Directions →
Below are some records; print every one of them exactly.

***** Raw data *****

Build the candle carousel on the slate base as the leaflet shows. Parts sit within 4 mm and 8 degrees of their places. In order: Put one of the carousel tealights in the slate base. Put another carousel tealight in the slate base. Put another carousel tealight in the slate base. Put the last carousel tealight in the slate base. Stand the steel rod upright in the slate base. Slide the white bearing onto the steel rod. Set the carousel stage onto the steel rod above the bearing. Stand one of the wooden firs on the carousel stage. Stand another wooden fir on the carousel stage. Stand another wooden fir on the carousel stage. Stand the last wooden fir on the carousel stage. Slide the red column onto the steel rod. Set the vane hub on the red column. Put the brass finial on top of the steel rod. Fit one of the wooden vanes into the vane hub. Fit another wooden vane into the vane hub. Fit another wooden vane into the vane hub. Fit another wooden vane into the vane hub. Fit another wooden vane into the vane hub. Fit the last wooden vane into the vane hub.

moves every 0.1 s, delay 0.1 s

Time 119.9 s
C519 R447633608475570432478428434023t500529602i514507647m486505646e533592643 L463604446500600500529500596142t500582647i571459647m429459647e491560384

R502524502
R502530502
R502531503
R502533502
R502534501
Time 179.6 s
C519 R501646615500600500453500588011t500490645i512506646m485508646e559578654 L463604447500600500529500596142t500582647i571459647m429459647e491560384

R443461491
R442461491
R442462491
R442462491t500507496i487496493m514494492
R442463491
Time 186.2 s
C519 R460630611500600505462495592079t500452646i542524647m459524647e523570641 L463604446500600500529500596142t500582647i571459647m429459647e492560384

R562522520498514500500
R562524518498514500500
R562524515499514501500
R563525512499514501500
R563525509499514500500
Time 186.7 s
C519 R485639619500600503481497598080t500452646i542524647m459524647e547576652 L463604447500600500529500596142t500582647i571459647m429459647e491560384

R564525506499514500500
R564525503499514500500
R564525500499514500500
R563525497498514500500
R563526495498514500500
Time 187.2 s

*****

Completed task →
Build the candle carousel on the slate base as the leaflet shows. Parts sit within 4 mm and 8 degrees of their places. In order: Put one of the carousel tealights in the slate base. Put another carousel tealight in the slate base. Put another carousel tealight in the slate base. Put the last carousel tealight in the slate base. Stand the steel rod upright in the slate base. Slide the white bearing onto the steel rod. Set the carousel stage onto the steel rod above the bearing. Stand one of the wooden firs on the carousel stage. Stand another wooden fir on the carousel stage. Stand another wooden fir on the carousel stage. Stand the last wooden fir on the carousel stage. Slide the red column onto the steel rod. Set the vane hub on the red column. Put the brass finial on top of the steel rod. Fit one of the wooden vanes into the vane hub. Fit another wooden vane into the vane hub. Fit another wooden vane into the vane hub. Fit another wooden vane into the vane hub. Fit another wooden vane into the vane hub. Fit the last wooden vane into the vane hub.

moves every 0.1 s, delay 0.1 s

Time 119.9 s
C519 R447633608475570432478428434023t500529602i514507647m486505646e533592643 L463604446500600500529500596142t500582647i571459647m429459647e491560384

R502524502
R502530502
R502531503
R502533502
R502534501
Time 179.6 s
C519 R501646615500600500453500588011t500490645i512506646m485508646e559578654 L463604447500600500529500596142t500582647i571459647m429459647e491560384

R443461491
R442461491
R442462491
R442462491t500507496i487496493m514494492
R442463491
Time 186.2 s
C519 R460630611500600505462495592079t500452646i542524647m459524647e523570641 L463604446500600500529500596142t500582647i571459647m429459647e492560384

R562522520498514500500
R562524518498514500500
R562524515499514501500
R563525512499514501500
R563525509499514500500
Time 186.7 s
C519 R485639619500600503481497598080t500452646i542524647m459524647e547576652 L463604447500600500529500596142t500582647i571459647m429459647e491560384

R564525506499514500500
R564525503499514500500
R564525500499514500500
R563525497498514500500
R563526495498514500500
Time 187.2 s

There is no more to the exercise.